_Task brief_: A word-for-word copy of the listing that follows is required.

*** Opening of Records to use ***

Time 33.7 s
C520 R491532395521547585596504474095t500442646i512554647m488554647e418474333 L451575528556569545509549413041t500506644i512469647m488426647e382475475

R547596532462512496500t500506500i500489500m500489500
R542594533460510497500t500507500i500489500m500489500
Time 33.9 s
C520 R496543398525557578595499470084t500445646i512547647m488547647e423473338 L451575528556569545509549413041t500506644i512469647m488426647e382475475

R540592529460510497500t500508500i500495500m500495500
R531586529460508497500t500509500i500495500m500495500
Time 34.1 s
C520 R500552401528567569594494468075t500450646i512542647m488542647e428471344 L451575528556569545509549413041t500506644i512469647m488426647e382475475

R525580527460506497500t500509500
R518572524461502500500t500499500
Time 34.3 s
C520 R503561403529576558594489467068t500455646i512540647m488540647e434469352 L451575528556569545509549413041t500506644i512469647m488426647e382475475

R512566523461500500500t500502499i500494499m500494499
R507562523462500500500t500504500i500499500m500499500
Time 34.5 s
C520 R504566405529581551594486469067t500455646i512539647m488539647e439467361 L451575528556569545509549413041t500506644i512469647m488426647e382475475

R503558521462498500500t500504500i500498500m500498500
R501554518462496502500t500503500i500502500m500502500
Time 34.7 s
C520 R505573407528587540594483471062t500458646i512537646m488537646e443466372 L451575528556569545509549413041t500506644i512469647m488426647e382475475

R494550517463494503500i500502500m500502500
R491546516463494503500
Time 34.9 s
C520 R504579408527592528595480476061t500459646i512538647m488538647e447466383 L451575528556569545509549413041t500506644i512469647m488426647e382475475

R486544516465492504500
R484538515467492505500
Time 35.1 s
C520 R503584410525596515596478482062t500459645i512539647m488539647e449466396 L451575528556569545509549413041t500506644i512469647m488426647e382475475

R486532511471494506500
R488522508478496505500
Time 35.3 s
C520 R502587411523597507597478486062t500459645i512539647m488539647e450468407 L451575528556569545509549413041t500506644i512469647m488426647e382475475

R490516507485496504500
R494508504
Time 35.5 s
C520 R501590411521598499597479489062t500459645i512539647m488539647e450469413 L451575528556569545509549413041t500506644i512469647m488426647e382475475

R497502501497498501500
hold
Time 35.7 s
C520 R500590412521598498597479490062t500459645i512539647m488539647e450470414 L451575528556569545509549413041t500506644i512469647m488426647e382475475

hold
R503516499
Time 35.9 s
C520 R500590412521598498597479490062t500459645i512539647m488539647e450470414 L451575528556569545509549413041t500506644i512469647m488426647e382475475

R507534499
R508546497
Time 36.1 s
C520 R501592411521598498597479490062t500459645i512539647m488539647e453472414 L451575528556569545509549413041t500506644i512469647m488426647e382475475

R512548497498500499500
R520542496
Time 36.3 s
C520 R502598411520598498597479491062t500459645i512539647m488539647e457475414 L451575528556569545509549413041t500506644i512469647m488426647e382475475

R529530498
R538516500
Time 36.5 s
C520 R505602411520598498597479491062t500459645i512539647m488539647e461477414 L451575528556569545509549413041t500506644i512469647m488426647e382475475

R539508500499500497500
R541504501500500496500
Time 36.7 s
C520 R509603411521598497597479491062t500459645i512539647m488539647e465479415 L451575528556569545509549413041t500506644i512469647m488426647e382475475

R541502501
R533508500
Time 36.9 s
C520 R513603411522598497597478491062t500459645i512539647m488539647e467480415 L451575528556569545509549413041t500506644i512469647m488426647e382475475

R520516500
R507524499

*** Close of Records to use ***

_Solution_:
Time 33.7 s
C520 R491532395521547585596504474095t500442646i512554647m488554647e418474333 L451575528556569545509549413041t500506644i512469647m488426647e382475475

R547596532462512496500t500506500i500489500m500489500
R542594533460510497500t500507500i500489500m500489500
Time 33.9 s
C520 R496543398525557578595499470084t500445646i512547647m488547647e423473338 L451575528556569545509549413041t500506644i512469647m488426647e382475475

R540592529460510497500t500508500i500495500m500495500
R531586529460508497500t500509500i500495500m500495500
Time 34.1 s
C520 R500552401528567569594494468075t500450646i512542647m488542647e428471344 L451575528556569545509549413041t500506644i512469647m488426647e382475475

R525580527460506497500t500509500
R518572524461502500500t500499500
Time 34.3 s
C520 R503561403529576558594489467068t500455646i512540647m488540647e434469352 L451575528556569545509549413041t500506644i512469647m488426647e382475475

R512566523461500500500t500502499i500494499m500494499
R507562523462500500500t500504500i500499500m500499500
Time 34.5 s
C520 R504566405529581551594486469067t500455646i512539647m488539647e439467361 L451575528556569545509549413041t500506644i512469647m488426647e382475475

R503558521462498500500t500504500i500498500m500498500
R501554518462496502500t500503500i500502500m500502500
Time 34.7 s
C520 R505573407528587540594483471062t500458646i512537646m488537646e443466372 L451575528556569545509549413041t500506644i512469647m488426647e382475475

R494550517463494503500i500502500m500502500
R491546516463494503500
Time 34.9 s
C520 R504579408527592528595480476061t500459646i512538647m488538647e447466383 L451575528556569545509549413041t500506644i512469647m488426647e382475475

R486544516465492504500
R484538515467492505500
Time 35.1 s
C520 R503584410525596515596478482062t500459645i512539647m488539647e449466396 L451575528556569545509549413041t500506644i512469647m488426647e382475475

R486532511471494506500
R488522508478496505500
Time 35.3 s
C520 R502587411523597507597478486062t500459645i512539647m488539647e450468407 L451575528556569545509549413041t500506644i512469647m488426647e382475475

R490516507485496504500
R494508504
Time 35.5 s
C520 R501590411521598499597479489062t500459645i512539647m488539647e450469413 L451575528556569545509549413041t500506644i512469647m488426647e382475475

R497502501497498501500
hold
Time 35.7 s
C520 R500590412521598498597479490062t500459645i512539647m488539647e450470414 L451575528556569545509549413041t500506644i512469647m488426647e382475475

hold
R503516499
Time 35.9 s
C520 R500590412521598498597479490062t500459645i512539647m488539647e450470414 L451575528556569545509549413041t500506644i512469647m488426647e382475475

R507534499
R508546497
Time 36.1 s
C520 R501592411521598498597479490062t500459645i512539647m488539647e453472414 L451575528556569545509549413041t500506644i512469647m488426647e382475475

R512548497498500499500
R520542496
Time 36.3 s
C520 R502598411520598498597479491062t500459645i512539647m488539647e457475414 L451575528556569545509549413041t500506644i512469647m488426647e382475475

R529530498
R538516500
Time 36.5 s
C520 R505602411520598498597479491062t500459645i512539647m488539647e461477414 L451575528556569545509549413041t500506644i512469647m488426647e382475475

R539508500499500497500
R541504501500500496500
Time 36.7 s
C520 R509603411521598497597479491062t500459645i512539647m488539647e465479415 L451575528556569545509549413041t500506644i512469647m488426647e382475475

R541502501
R533508500
Time 36.9 s
C520 R513603411522598497597478491062t500459645i512539647m488539647e467480415 L451575528556569545509549413041t500506644i512469647m488426647e382475475

R520516500
R507524499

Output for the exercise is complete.